Wednesday, September 26, 2018

Was John Betjeman the new McGonagall?

So, the hotel we stayed in in London was within sight of the Marble Arch.  And in our room was a little brochure giving a brief history of the Arch itself. And in that brochure they reprinted a poem about the Arch by Poet Laureate Sir John Betjeman which I thought fell in the so-bad-it's-good category. Here's it is in somewhat abbreviated form.

How beautiful the London air, how calm and unalarming
This height above the archway where the prospects round are charming.
Oh come and take a stroll with me and do not fear to stumble.
Great Cumberland, your place I see, I hear your traffic rumble.
See Oxford Street on my left hand, a chasm full of shopping.
Below us traffic lights command the starting and the stopping.
And on my right the spacious park, so infinitely spacious,
So pleasant when it isn't dark but when it is -- good gracious!
. .  . trodden by unheeding feet a spot which memory hallows:
Where Edgware Road meets Oxford Street stood Tyburn's fearsome gallows.
What martyrdoms this place has seen, what deeds much better undone.
Yet still the greatest crime has been the martyrdom of London . . . 

--JB, 1968

Not having read much of Betjeman's stuff, I can't say how typical this is of him. Was his poetry, and his championing of Victorian erections like the Albert Memorial, all part of a pose, like carrying a teddy bear with him when a student at Oxford?

--John R.


David Bratman said...

What's reminding you of McGonagall are the lengthy lines, jogging rhythm, and detailed verbal descriptions.

That's not enough to make a poet a McGonagall, not by a long shot. Betjeman entirely lacks McGonagall's ineptness at rhyme and meter, or the pervasive bathos of his treatment of his subject matter.
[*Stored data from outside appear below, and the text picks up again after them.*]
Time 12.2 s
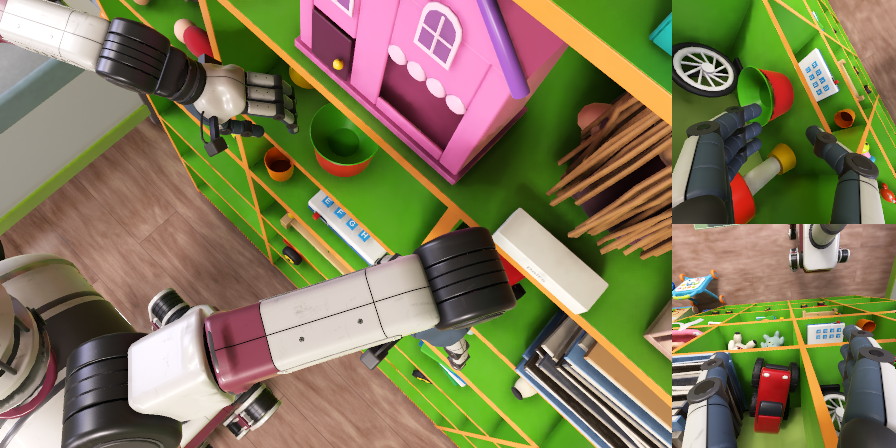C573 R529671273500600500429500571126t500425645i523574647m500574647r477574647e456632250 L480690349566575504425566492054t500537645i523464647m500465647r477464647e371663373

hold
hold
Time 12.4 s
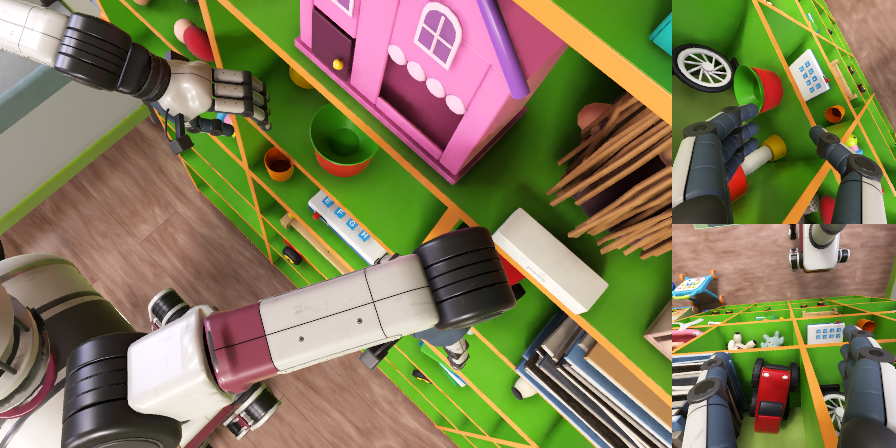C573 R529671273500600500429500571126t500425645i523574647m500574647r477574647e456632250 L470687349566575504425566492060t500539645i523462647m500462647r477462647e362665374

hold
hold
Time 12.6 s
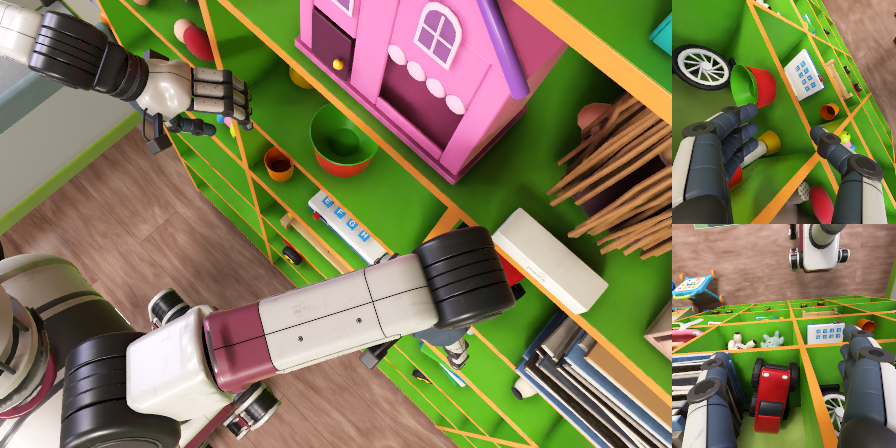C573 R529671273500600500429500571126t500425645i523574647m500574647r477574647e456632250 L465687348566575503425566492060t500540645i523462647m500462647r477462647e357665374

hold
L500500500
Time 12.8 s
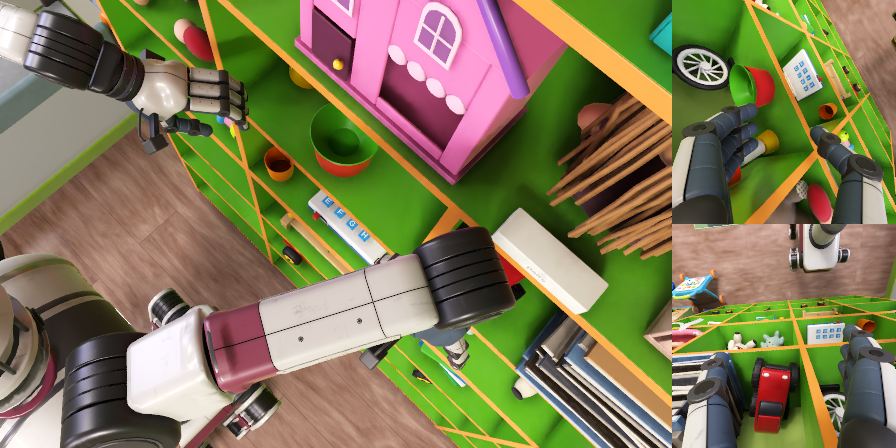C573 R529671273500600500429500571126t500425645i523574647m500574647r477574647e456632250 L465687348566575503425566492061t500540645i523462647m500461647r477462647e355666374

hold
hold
Also, if you're judging Betjeman as a whole, and not just this example, Betjeman wrote many lyrical verses with tighter lines. McGonagall couldn't.

Garkbit said...

That is pretty dreadful though! But even the first google hit for a Betjeman shows how much better than that he could be - "Crematorium" at

Clive Shergold said...

Methinks Mr B. is cocking a snook at a less salubrious side of London life. Marble Arch, for all it is a well-known landmark, is actually in the centre of a four-lane roundabout, punctuated by six sets of traffic lights, fed by four major and two lesser roads, and one of the more continuously busy junctions in the capital. A less likely spot to exemplify the peace, tranquillity and fresh air of London would be hard to find. Perhaps the poet felt that this poem expressed his actual sentiments very well?